5. I think that Figure 1 is redundant given Table 3 and I would remove it.

6. I found the notation V_max pretty unusual. I had to go back several times to Equations 2 and 3 to check the definition. I would recommend to use something like V_c,max25, which is pretty standard and tells the important information, i.e. it is for carboxylation and at 25 °C.

The paper presents an update of the modelling of the carbonyl sulfide biosphere fluxes within the SiB4 model. The soil model of Ogée et al. (2016) is implemented and a spatially and temporally varying COS atmospheric concentration is considered. This latter modification is shown to have a large impact. The new models are evaluated against field observations and a revised budget for COS is given at global scale, reducing the missing source. The authors make valuable recommendations, with a fine study on the alpha parameter of the COS vegetation uptake model.

The paper is well built and well written, with clear figures, and represents an important new contribution to this research field linking COS uptake and GPP.

I have only minor comments and some requests for clarification.

Page 2, line 65: “the Lund-Potsdam-Jena model (LPJ) and the Community Land Model (CLM4) (Launois et al. 2015a)” -> Launois et al. cannot be a reference for a possible implementation of biosphere COS exchange for LPJ and CLM as, as you further state in Table 1, they only scaled the GPP using a leaf relative uptake approach to estimate vegetation COS fluxes.

Page 3, line 95: Vesala et al., in prep -> Vesala et al., 2021. They mention that “e is the original e multiplied by 2.1, the average ratio of Hyytiälä and SiB4 LAI data”. How do you reconcile having a factor 2 on LAI with however correct simulations of GPP (Figure S3a) and COS fluxes (Figure 2a)?

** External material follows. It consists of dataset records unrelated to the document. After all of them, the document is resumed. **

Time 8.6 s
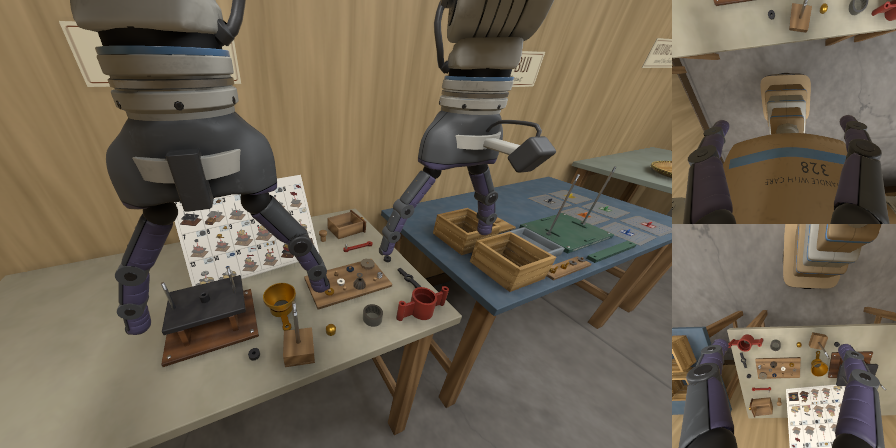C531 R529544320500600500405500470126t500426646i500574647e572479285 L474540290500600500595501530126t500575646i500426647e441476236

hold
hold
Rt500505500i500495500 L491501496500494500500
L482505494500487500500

Page 7, lines 177-178: “These numbers were later updated to alpha = 1400 and 8862 for C3 and C4 species, respectively, after updates were made to the SiB model.” -> Could you explain a bit more what were these updates and whether these parameters were recalibrated against measurements?

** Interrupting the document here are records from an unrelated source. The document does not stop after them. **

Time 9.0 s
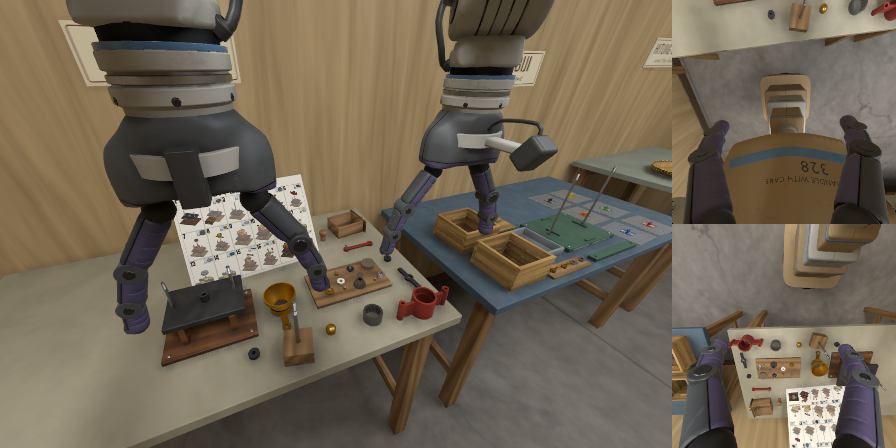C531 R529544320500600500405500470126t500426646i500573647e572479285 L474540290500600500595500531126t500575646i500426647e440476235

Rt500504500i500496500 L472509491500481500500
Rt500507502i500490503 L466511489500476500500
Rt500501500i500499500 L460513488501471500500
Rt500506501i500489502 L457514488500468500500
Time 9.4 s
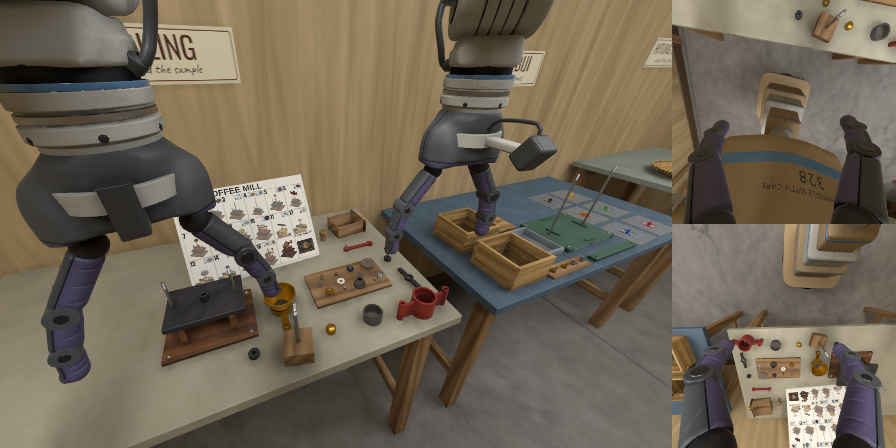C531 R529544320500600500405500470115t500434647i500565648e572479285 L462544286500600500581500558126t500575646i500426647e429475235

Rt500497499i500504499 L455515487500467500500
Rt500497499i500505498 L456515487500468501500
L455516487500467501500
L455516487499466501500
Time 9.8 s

Page 8, lines 198-199: “These effects of nutrient fertilization on soil COS exchange were initially not simulated in the SiB4 model.” -> Do you mean they are simulated now?

Page 9, lines 226-228: “We chose the tortuosity functions of Deepagoda et al. (2011) for air and Millington and Quirk (1961) for water, as these functions do not require a pore-size distribution parameter, which facilitates its implementation in SiB4.” -> Do you mean you have a constant porosity per soil type?

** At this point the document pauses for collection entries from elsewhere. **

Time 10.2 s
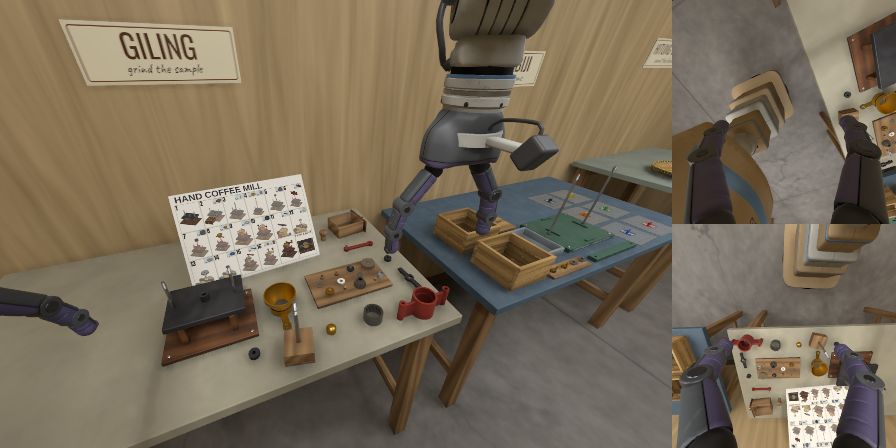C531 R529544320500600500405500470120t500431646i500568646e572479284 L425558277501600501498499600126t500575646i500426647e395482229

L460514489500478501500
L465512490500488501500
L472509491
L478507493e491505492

Page 9, line 233: “kuncat varies with soil pH” -> How is soil pH prescribed/computed in SiB4?

Page 9, equation (6): Is the production term valid for both oxic and anoxic soils?

Page 11, line 284: “CO2 mole fractions were held constant at 370 µmol mol-1during spinup and simulations” - > Why don’t you at least use varying annual means to get the CO2 fertilization effect in the simulations?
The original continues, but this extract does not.